The new Fed Chair can be a climate player internationally as well. Chair Yellen could attend the next United Nations Climate Conference in Lima, Peru, in December 2014. The Chair of the Federal Reserve would be an unusual stakeholder at a UN climate conference. Talks about an international climate treaty are normally led by a delegation of State Department negotiators, not by the Fed. Yet with each passing year since the United Nations Framework Convention on Climate Change (UNFCCC) process began 20 years ago, carbon emissions have increased, recently passing 400 parts per million in the atmosphere. Meanwhile, government representatives at the UN conferences have focused on "managing expectations" (downward), refusing to take financial responsibility for historical emissions, and claiming helplessness given a weak economy and a divided or hostile Congress. The best the UN process has accomplished thus far was the 1997 Kyoto Protocol, which mostly served as a placeholder until something better could be put in place. The 2008 Copenhagen conference failed to follow up. Now delegates are looking for a savior to materialize before a pivotal UN Climate Conference in Paris scheduled for December 2015. Given his reluctance to take an ambitious climate treaty to Congress, it is doubtful that President Obama will be that savior. Something has to change.

The Chair of the Federal Reserve is in a unique place to change the dynamic of the climate change issue. As a central banker, she can act unilaterally without congressional approval. For example, the UN proposal for a Green Citizen’s Bank, which is meant to provide $100 billion to assist countries impacted by climate change, could quickly become a reality with leadership from Chair Yellen and her global peers. It would shock the climate delegates accustomed to gridlock and indecision to see a decision maker with the Fed’s resources at a UN climate conference.

Yellen can arrive in Peru with a policy package consisting of:

  1. Proposing that the U.S. citizen’s dividend be expanded globally, perhaps following the Cap & Share model
  2. Setting a global cap on high-carbon economic growth by regulating the type of bank loans mentioned above
  3. An agreement among the world’s central bankers to begin implementing Contraction & Convergence toward per capita equity in greenhouse gas emissions. The Contraction & Convergence framework would provide for an equitable distribution of the world’s remaining carbon budget.

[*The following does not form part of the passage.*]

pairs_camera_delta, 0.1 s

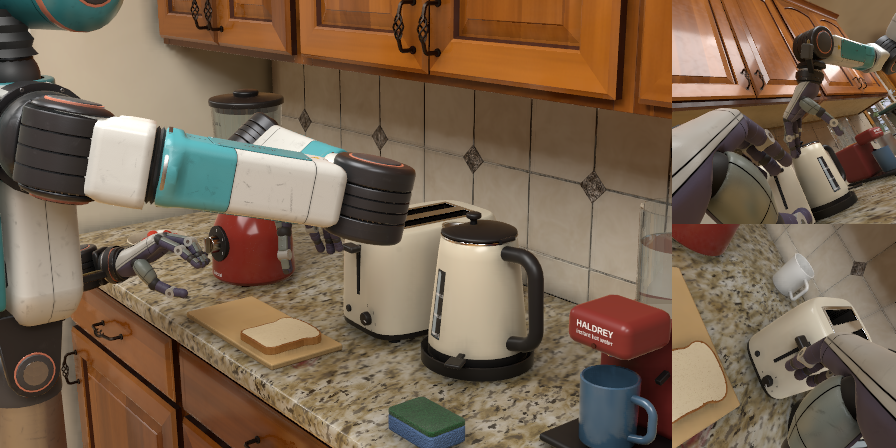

The Federal Reserve, now in its 100th year, faces more scrutiny and criticism than ever before. Some of that criticism is well-deserved. The Fed has lacked transparency to the public and usually makes policy that benefits Wall Street and the moneyed elite. Janet Yellen is a veteran in the Federal Reserve System, including most recently serving under Bernanke as Vice Chair. Yet she also represents a new era as the first female U.S. central banker. Janet Yellen will have unique powers over economic policy, and she can use her new powers to save the planet. To do so, she will need to add one more item to her 2014 to-do list.

Mike Sandler

Mike Sandler is a climate change and sustainability professional with experience working for nonprofits and government. In 2001 Mike co-founded the Center for Climate Protection based in Sonoma County, California. Non-profits he worked at include Community Clean Water Institute, California Interfaith Power & Light. He assisted local governments in reducing greenhouse gas emissions while at the Sonoma County Regional Climate Protection Authority. Inspired by Peter Barnes and Richard Douthwaite, he spent several years advocating for revenues in the carbon market mechanisms of California’s Global Warming Solutions Act to be returned back to the public as a per capita dividend or share. He has also written on green monetary reform and basic income. Some of his work on carbon pricing may be found at www.carbonshare.org.